No genoma sequenciado não encontraram a mutação que permite que a maior parte dos humanos modernos beba leite animal sem sofrer indigestão. Tal mutação apareceu há 10.000 anos e deve ter se propagado de maneira paulatina desde então. Toda essa informação permite aos autores do estudo identificar a garota como membro de algum grupo de caçadores-coletores que ainda não havia entrado na nova era do Neolítico europeu trazido por novos povoadores do leste e sudeste do continente. Mas o chiclete ainda tinha muito mais para contar.
“Também obtivemos DNA de micróbios bucais e vários patógenos humanos importantes”, diz Schroeder. No microbioma oral encontraram bactérias comensais benéficas, como a Neisseria subflava, mas também prejudiciais, como a Porphyromonas gingivalis e a Treponema denticola, o que indica que a mulher tinha uma séria periodontite, o que reforçaria o uso do chiclete como calmante. Além disso, a análise das marcas também permitiu identificar o rastro do vírus de Epstein-Barr, que ataca as células das glândulas salivares. Por último, os pesquisadores também encontraram genes que não eram humanos e bacterianos: uns eram de origem animal, os de um pato-real, e outros de procedência vegetal, mais concretamente avelãs. Deve ter sido o que a garota comeu pouco antes de mascar o chiclete de bétula.
Esse chiclete de 6.000 anos atrás não é primeiro encontrado nessa região do planeta. Em 2007, uma pesquisadora britânica encontrou na Finlândia uma amostra dessa resina de bétula com marcas de dentes humanos, mas à época não existia a tecnologia para analisar a presença de DNA humano.

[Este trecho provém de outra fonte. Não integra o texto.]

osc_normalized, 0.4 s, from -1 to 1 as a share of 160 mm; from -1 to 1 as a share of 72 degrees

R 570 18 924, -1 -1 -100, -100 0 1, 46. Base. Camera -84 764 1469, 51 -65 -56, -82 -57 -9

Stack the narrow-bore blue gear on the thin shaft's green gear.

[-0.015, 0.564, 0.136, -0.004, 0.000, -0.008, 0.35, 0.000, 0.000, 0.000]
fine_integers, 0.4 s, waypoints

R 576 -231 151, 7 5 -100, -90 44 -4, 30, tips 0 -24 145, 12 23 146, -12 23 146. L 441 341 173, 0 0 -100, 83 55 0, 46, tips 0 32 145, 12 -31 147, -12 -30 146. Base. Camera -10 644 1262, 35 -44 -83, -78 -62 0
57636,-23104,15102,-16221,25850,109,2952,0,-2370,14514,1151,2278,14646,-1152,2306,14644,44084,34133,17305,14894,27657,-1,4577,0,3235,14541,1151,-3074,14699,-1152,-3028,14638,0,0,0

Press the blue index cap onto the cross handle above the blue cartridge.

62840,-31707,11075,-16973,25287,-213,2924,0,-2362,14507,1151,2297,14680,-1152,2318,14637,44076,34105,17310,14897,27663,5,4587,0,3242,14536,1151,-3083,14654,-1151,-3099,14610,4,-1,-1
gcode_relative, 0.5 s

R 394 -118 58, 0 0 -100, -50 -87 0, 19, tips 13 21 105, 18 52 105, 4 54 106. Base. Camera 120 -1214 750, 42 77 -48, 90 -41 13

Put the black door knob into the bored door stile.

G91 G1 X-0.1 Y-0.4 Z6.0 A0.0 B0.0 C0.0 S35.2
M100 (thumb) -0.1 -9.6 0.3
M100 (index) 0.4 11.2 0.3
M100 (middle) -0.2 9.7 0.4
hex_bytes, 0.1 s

Também foi encontrado por um grupo de pesquisadores suecos em três pedaços, cujo rastro genético pertencia a dois homens e uma mulher, em uma jazida arqueológica de Huseby-Klev, na costa oeste da Suécia, cujos resultados foram publicados em abril.

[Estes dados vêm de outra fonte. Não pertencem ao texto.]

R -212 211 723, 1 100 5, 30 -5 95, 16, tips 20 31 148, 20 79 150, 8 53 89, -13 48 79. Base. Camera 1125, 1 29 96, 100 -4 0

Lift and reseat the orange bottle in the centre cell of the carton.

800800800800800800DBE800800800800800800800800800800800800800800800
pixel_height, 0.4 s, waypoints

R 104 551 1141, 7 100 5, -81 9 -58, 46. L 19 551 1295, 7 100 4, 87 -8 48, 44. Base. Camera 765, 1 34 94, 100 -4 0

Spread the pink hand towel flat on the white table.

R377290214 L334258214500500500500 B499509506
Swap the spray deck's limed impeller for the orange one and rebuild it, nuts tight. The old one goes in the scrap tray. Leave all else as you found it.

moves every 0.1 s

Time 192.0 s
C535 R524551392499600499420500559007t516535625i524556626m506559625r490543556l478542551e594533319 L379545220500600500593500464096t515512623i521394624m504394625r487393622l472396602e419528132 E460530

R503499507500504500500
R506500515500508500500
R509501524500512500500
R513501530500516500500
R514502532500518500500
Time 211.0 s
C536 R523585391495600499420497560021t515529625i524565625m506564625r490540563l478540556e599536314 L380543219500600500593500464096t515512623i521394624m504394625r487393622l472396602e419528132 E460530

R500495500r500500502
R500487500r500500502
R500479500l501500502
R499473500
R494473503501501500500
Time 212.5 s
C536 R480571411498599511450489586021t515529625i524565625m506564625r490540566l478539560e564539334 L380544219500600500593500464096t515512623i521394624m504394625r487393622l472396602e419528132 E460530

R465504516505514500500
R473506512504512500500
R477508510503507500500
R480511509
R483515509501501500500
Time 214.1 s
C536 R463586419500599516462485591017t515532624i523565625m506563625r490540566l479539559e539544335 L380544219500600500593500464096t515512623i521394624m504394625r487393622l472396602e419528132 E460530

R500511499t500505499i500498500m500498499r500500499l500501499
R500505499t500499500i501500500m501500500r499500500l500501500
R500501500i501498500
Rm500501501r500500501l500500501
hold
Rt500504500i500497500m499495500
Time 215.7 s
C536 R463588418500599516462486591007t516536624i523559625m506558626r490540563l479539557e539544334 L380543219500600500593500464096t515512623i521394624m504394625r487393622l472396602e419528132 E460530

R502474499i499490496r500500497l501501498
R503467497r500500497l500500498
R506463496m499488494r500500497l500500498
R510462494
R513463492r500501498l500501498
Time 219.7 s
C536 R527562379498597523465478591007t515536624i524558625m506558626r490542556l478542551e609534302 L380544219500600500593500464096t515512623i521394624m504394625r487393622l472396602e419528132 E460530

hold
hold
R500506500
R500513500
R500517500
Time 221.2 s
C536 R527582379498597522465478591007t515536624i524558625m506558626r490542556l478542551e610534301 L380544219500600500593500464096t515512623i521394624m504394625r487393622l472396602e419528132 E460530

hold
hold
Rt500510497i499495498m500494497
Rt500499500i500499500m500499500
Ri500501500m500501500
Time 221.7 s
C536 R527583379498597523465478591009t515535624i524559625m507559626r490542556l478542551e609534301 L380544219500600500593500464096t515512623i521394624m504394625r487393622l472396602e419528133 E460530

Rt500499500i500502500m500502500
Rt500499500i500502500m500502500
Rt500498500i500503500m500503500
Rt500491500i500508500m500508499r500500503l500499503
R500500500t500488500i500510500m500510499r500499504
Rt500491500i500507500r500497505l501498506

Tal concentração de chicletes com marcas humanas não parece extraordinária à pesquisadora da Universidade de Uppsala (Suécia) e principal autora da descoberta do primeiro semestre de 2019 Natalija Kashuba: “Até agora encontramos um total de 4 amostras de DNA, nosso trabalho com três amostras de chiclete (e 3 indivíduos) e essa da Dinamarca. Acho que simplesmente tem ocorrido tanto um interesse por parte da comunidade arqueológica como a disponibilidade de laboratórios de DNA antigo para realizar a análise dessas gomas de mascar pré-históricas. Foi uma combinação de amostras bem conservadas, curiosidade científica e, claro, um pouco de sorte”.